STORY AND PHOTO BY KAREN BOSSICK
On Monday 100 Men Who Care will bring together seven professionals to discuss how to address Mental Health and Wellness in the community.
The meeting will be held from 5:30 to 7:30 p.m. Monday, July 13, in the Minnie Moore Room of the Community Campus in Hailey. Open to the public, it will be followed by a potluck social.
The panelists are:
Jenna Vagias, executive director of TogetherWe
Sarah Seppa, director of community engagement for St. Luke’s Community Health
Benson Blair, a social worker at Wood River High School
Herbert Romero, co-founder of Neighbors Helping Neighbors
Tammy Davis, executive director of the Crisis Hotline
Sonya Wilander, executive director of Men’s Second Chance Living
Kim Hayes, founder of Carbonate Recovery Center
The Crisis Hotline, Men’s Second Chance Living and Carbonate Recovery Center will be the recipients of any donations made during the evening by 100 Men Who Care regulars and others who wish to donate.
100 Men Who Care held its first special topic meeting during the COVID pandemic as it focused on organizations offering assistance during the pandemic. In October 2024 it hosted a community meeting focusing on housing assistance for the lowest income.
The panel that will talk on Monday includes preventative and educational facilitators and intervention and treatment professionals, said Marty Lyon, who founded 100 Men Who Care.
“Their stories are so fascinating and their programs are so uniquely different from one another,” said Lyon. “I learned rom Benson Blair, for instance, that within the high school there are students get trained in suicide prevention and they wear a button to let their fellow students know that if they have an issue they can approach them and have a conversation.
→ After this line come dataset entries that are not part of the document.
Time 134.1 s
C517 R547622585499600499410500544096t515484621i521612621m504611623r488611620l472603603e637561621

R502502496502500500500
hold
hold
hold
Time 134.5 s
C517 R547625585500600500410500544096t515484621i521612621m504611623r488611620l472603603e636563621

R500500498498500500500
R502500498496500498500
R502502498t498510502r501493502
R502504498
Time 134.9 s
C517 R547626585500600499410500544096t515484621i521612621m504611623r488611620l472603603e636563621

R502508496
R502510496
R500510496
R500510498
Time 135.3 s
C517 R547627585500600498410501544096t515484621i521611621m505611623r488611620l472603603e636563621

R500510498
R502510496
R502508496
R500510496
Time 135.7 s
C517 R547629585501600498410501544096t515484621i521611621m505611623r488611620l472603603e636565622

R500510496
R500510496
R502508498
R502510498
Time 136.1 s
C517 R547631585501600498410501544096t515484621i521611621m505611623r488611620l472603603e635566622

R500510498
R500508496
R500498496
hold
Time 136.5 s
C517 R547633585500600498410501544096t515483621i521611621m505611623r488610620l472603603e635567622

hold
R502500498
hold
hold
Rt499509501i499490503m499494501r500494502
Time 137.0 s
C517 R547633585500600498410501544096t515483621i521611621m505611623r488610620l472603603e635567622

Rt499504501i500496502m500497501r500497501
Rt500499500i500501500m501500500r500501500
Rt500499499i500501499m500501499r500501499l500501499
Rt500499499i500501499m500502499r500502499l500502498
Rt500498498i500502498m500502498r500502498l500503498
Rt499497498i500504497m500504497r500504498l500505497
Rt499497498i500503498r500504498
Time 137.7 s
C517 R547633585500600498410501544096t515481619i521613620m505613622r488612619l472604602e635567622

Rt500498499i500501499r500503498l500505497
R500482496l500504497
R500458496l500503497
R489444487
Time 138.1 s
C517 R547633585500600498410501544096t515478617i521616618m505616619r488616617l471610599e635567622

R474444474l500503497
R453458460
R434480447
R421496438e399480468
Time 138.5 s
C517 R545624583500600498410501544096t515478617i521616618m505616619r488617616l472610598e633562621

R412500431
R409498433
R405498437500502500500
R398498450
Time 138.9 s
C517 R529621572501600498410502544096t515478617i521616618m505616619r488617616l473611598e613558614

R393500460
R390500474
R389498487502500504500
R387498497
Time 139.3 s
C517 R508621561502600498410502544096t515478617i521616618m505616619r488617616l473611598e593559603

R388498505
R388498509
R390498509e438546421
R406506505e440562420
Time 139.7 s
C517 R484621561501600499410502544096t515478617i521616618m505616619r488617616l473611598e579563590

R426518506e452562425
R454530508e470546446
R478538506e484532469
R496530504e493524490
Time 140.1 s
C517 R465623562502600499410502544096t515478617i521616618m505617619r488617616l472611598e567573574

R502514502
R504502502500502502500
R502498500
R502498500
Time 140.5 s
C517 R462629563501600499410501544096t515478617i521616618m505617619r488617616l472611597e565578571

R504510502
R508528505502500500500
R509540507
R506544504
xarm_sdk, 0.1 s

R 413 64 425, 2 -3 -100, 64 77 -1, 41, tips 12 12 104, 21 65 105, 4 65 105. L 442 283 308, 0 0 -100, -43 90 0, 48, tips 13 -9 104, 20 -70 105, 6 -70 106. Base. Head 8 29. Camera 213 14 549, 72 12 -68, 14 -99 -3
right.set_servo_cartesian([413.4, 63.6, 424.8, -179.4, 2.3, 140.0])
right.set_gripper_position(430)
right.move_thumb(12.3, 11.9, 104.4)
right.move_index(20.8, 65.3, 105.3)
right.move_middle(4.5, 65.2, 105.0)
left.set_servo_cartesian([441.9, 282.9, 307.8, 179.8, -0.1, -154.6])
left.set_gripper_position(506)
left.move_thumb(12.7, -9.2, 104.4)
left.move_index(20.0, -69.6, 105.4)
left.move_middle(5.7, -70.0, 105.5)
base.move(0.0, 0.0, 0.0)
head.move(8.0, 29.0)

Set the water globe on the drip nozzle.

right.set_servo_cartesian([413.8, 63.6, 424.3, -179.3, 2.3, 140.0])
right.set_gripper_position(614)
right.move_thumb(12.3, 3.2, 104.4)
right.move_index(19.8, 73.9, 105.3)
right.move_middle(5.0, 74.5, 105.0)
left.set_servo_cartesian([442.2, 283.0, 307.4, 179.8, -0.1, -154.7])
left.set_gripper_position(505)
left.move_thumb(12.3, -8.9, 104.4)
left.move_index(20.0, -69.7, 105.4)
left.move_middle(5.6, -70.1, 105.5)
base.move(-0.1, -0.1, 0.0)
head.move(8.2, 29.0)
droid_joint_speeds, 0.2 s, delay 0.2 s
“I learned from Tammy Davis that the Crisis Hotline fielded over 1,400 phone calls during 2025—one year’s time. Sara Seppa said that the number of people that approach St. Luke’s for help is like 20,000 in a given year. And TogetherWe now has 60 organizations under its umbrella.”
100 Men Who Care funneled donations to The Spot Sun Valley, Boulder Mountain Clayworks and The Alliance of Idaho at its last quarterly meeting in April.
The Spot is a professional black box theater in Ketchum known for producing fearless theater and cultivating the next generation of performers. Funds from 100 Men Who Care will help cover the cost of its two tuition-free Spot Young Company musicals. The high school students will perform “Big Fish” in December, and the middle school students will perform “Guys and Dolls Jr.” in May 2027.
Boulder Mountain Clayworks served 150 children in seven Youth Clay camps in 2025, along with 75 middle and high school students in five Teen Throwing Camps. Another 65 individuals participated in one-day or family workshops, and the nonprofit organization took projects to children in Hailey, Bellevue and Carey through the summer Bloom program.
The Alliance of Idaho provides low-cost immigration legal services for families in Blaine County and surrounding communities.